Stafford: Yes. Don and Gody, who work most closely with data, do that a lot, Don, primarily on the met station. Did you meet Fred Bierlmaier when you were 01:50:00down there? He has scraped up a local area network for the met stations. He can get downloaded on the web in almost real time with some delay, the flows. So, when we were having these flood events, we could get on the web and we could see that it was about to happen. Don has been out there a lot. So yes, Don, who I see as being in charge of the wet data, and Gody, who's in charge of the dry data for the field plots, get field experience. Gody actually has a Ph.D. in soils, and has worked on the Andrews. Don has a Master's in Statistics from Oregon State, so they have a grounding. I like going out on field trips, because when you're lecturing, it gives you a better sense of how to develop a context for these examples that you want to give.

Geier: I was also curious, you've been talking quite a bit about your concern 01:51:00for remaining visible, and you mentioned students quite a bit in your discussion here, which is actually unusual from some of the people I've talked to in Forest Science. I was curious first of all how often students are involved in that early level of coordinating data management with data collection.

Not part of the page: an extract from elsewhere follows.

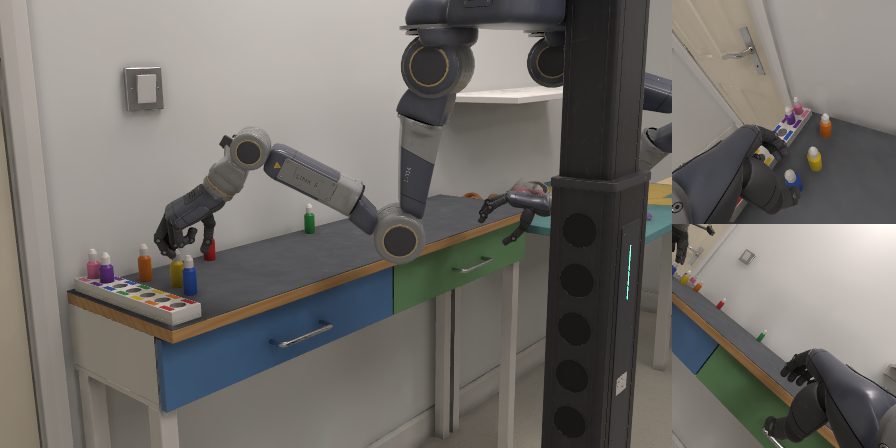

Stafford: Through all students who take my class, and this is a chapter in the book, so they get a dose of it. Now, if I'm not on their committee, or I'm not part of their advisory group, I can't make sure that they do the right thing. But it's not for lack of having been told that these are things that should be attended to. So, it's interesting that this session was more student-oriented.

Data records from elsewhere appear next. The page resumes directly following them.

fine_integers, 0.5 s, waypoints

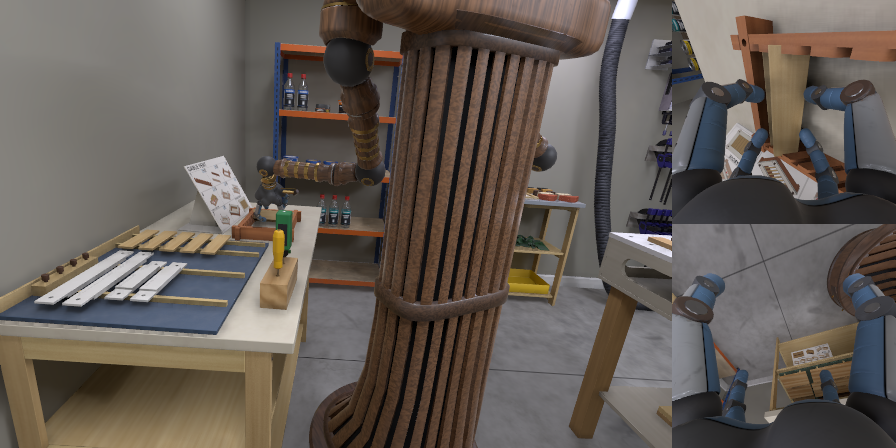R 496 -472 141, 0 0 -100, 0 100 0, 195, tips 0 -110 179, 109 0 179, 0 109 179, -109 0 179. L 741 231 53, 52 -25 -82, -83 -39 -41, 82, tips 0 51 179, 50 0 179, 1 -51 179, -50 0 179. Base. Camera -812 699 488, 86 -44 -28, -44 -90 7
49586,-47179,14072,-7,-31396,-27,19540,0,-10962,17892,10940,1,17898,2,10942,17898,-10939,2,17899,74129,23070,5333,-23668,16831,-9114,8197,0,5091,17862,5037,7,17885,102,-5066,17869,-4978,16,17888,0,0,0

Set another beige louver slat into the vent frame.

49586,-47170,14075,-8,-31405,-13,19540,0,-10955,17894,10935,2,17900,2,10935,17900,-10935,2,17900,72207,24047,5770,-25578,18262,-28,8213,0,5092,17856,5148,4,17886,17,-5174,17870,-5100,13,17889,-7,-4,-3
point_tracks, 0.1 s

Geier: Well, some people have told me that one thing they don't like about the 01:52:00groups is the lack of opportunity to teach. People like to talk to the students; it just depends on the person, I guess.

Stafford: I don't think that's LTER. I think that's because we are a graduate-level department. A lot of times people are talking about teaching at the undergraduate level. The number of courses taught at the graduate level is smaller, but that's a fine comment for someone to make. But they need to be asking themselves, have they sat down and put together a course syllabus and then trotted it past Logan [Norris - department chair] and said, "Can I run this as an experimental course?" That's how this class got started.

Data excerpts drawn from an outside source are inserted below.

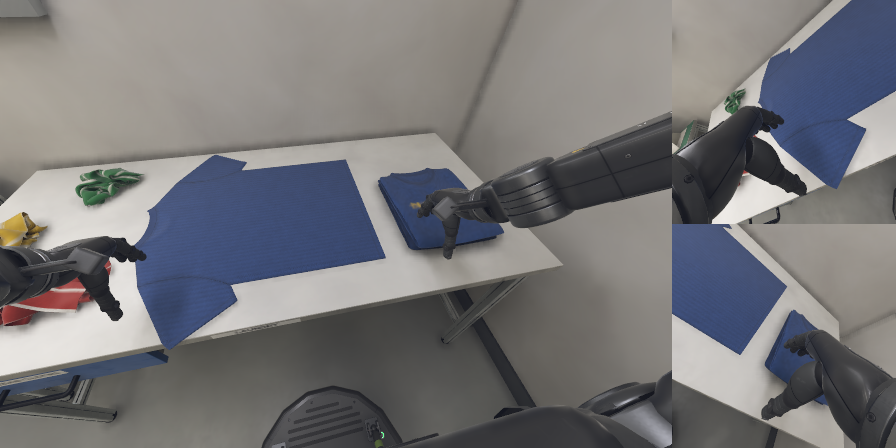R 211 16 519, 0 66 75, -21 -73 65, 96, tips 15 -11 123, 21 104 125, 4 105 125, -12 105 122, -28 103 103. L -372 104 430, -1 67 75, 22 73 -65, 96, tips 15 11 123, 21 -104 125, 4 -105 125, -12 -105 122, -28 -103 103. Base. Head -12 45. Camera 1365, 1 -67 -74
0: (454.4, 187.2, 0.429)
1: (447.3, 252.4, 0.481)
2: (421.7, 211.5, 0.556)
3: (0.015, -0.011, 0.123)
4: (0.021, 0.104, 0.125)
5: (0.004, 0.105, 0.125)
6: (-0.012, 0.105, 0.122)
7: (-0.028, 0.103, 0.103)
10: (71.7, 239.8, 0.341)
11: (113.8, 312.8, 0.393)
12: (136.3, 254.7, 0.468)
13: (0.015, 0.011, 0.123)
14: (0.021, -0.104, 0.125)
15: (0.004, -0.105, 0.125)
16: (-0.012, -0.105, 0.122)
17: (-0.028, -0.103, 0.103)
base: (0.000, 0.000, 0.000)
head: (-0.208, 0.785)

Geier: Oh, really? When did you start teaching this class? You might have mentioned it before.

Stafford: No. I started it probably in '80, the first year I was here. When I first came out I was teaching the Forest Engineering Institute program. It was 01:53:00six weeks in statistics and operations research. And then, a year or two later, '81, somewhere in there, early '80s, we got started. The class size was six, seven, eight. Now, we have 40-50 students, which is too many. (Laughter)

Geier: I believe that.

Stafford: So -- [pause].

Geier: I want to ask about your role as a university professor working with this interagency group. Much of the work involves short-term funding. What are the advantages and disadvantages for a faculty member in that kind of situation?

01:54:00

Stafford: The advantage of having it short-term is that, if you're on the wrong 01:55:00track, you're not on it for very long. It gives you an opportunity to pull the plug on something, if it's not working. That's not usually where we're at, though. Usually we're trying to make something work and we've succeeded with just a little bit of resources, and now we have to leverage it into something else. I think you can complain about it or you can just recognize that that's the way this is, and that in the big scheme of things, we're incredibly fortunate for the amount of resources that do flow our way. And with that comes the recognition and the responsibility to maintain a quality of work, so that, as these resources get tighter and tighter, we're still at the top of the heap. I think that it's no surprise that the Forest Science Department is the top 01:56:00grant getting department in the university, and we have this investment in technological infrastructure that allows the research to be of high quality and statistically sound, processed quickly and managed well.